Don’t follow California’s lead on labor issues
Few state laws have received the kind of national attention given to California Assembly Bill 5, which bans Uber, Lyft, DoorDash and other companies from using independent contractors. The law, which went into effect in January, has become a national rallying cry for progressive activists, who demand that other legislatures and even Congress pass something similar.

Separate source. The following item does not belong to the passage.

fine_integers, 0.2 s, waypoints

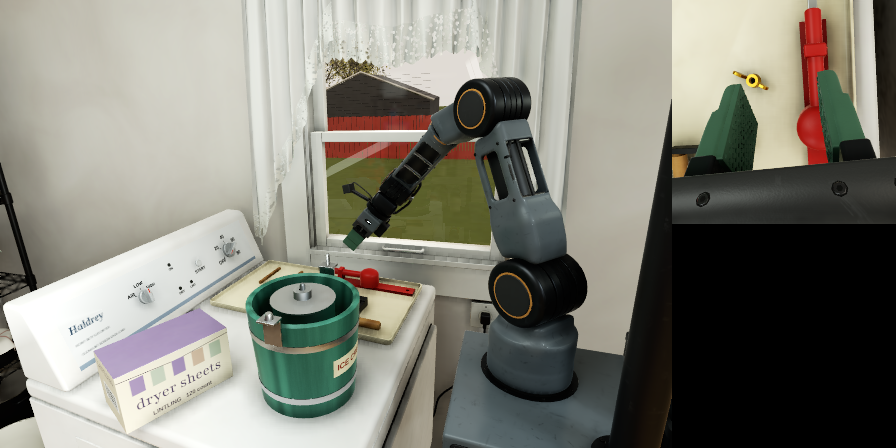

For instance, Virginia Gov. Ralph Northam this year signed a law that defines all workers as de facto employees who are eligible for benefits — “unless such individual or his employer demonstrates that such individual is an independent contractor” under the tax code. It doesn’t go as far as AB 5, but Virginia lawmakers are expected to push for AB 5-like expansions.
Yet before other states jump on this employee “anti-misclassification” bandwagon, they need to pay more attention to how AB 5 has played out in California. The legislation stems from a 2018 California Supreme Court decision, known as Dynamex. It involved a delivery service that had reclassified all of its drivers from permanent employees to independent contractors.
The court concocted an “ABC Test” that employers must pass before they can use contractors rather than employees. In essence, freelance workers cannot provide core job functions, must actually operate an independent business, and must not be under the control of the company. The legislature could have taken any number of approaches, but it instead chose to codify the decision.
AB 5′s supporters depicted the law as a great victory for working people. Businesses would no longer dump workers in favor of freelancers. Contractors would receive permanent employment status and a new suite of benefits. In his signing statement, California Gov. Gavin Newsom said the law “is an important step” in halting the “hollowing out of our middle-class.”
The actual results should surprise no one. Instead of going on a hiring spree, employers began laying off their contractors in droves. Instead of getting new protections, workers received fewer work opportunities. In the midst of a pandemic, the new law limited many people’s incomes. As Newsom urged consumers to stay at home, the law made it more difficult and costly for them to receive vital deliveries.
Although app-based transportation companies were the bill’s targets, it harmed workers in myriad industries. The media published endless stories of theater companies that suspended operations, musicians who lost gigs, freelance writers and photographers who had to forfeit their assignments. Lawmakers in other states may have missed the ensuing political fracas, which sent California officials scurrying to undo the damage.
Legislators filled the original law with exemptions for politically powerful industries, including physicians, real-estate agents, attorneys and insurance agents. Recently passed follow-up legislation added two dozen additional ones, which means that more than 100 industries received carve-outs from the law’s mandates. The ride-sharing companies haven’t fared as well in court and were hours away from suspending operations in the state before getting a last-minute stay from implementing AB 5.
Uber, Lyft and DoorDash have qualified a ballot measure for the Nov. 3 general election that would classify these drivers as independent contractors. If voters approve Proposition 22, then California will have a “landmark” labor law that applies to virtually no one.
Studies confirm that app-based delivery drivers generally enjoy their flexible schedules and don’t want to work solely for these firms. A new study from Seattle shows that drivers there earn about a third more than local taxi drivers.
Based on these experiences, it’s hard to see who AB 5 is expected to help. It’s even harder to understand how any lawmaker — in California, Virginia or other state — can still champion this approach as a means to improve the lot of workers.